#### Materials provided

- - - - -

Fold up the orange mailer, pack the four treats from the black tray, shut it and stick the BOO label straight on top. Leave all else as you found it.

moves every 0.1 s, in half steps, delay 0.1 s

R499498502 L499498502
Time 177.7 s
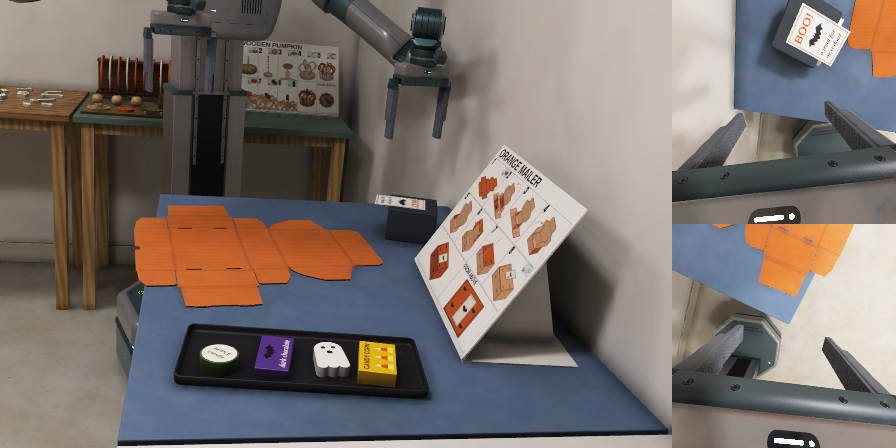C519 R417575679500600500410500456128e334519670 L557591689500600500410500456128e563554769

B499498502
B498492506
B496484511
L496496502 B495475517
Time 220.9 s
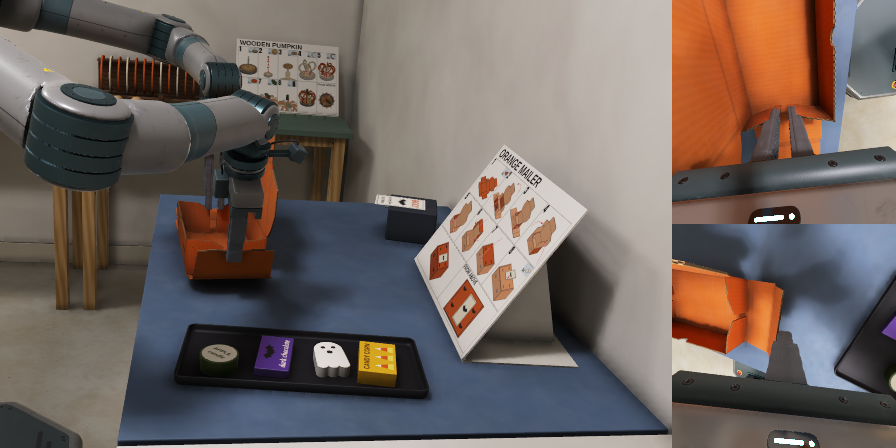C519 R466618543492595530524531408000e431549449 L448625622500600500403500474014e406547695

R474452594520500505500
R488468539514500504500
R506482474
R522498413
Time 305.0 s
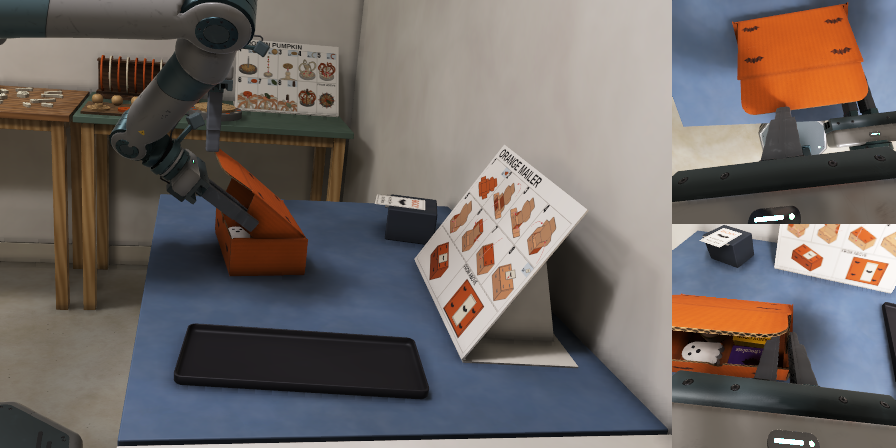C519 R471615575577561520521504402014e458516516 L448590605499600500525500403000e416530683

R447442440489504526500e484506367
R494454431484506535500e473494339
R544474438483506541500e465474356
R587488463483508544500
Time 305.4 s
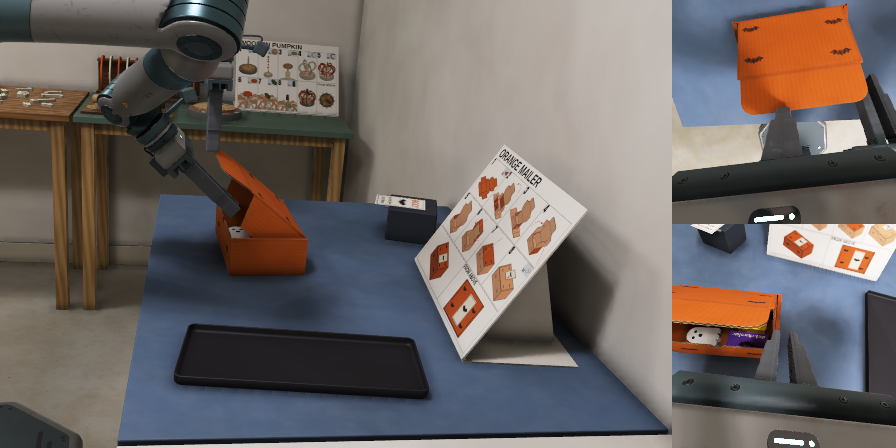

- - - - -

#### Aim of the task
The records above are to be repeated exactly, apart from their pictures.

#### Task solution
Fold up the orange mailer, pack the four treats from the black tray, shut it and stick the BOO label straight on top. Leave all else as you found it.

moves every 0.1 s, in half steps, delay 0.1 s

R499498502 L499498502
Time 177.7 s
C519 R417575679500600500410500456128e334519670 L557591689500600500410500456128e563554769

B499498502
B498492506
B496484511
L496496502 B495475517
Time 220.9 s
C519 R466618543492595530524531408000e431549449 L448625622500600500403500474014e406547695

R474452594520500505500
R488468539514500504500
R506482474
R522498413
Time 305.0 s
C519 R471615575577561520521504402014e458516516 L448590605499600500525500403000e416530683

R447442440489504526500e484506367
R494454431484506535500e473494339
R544474438483506541500e465474356
R587488463483508544500
Time 305.4 s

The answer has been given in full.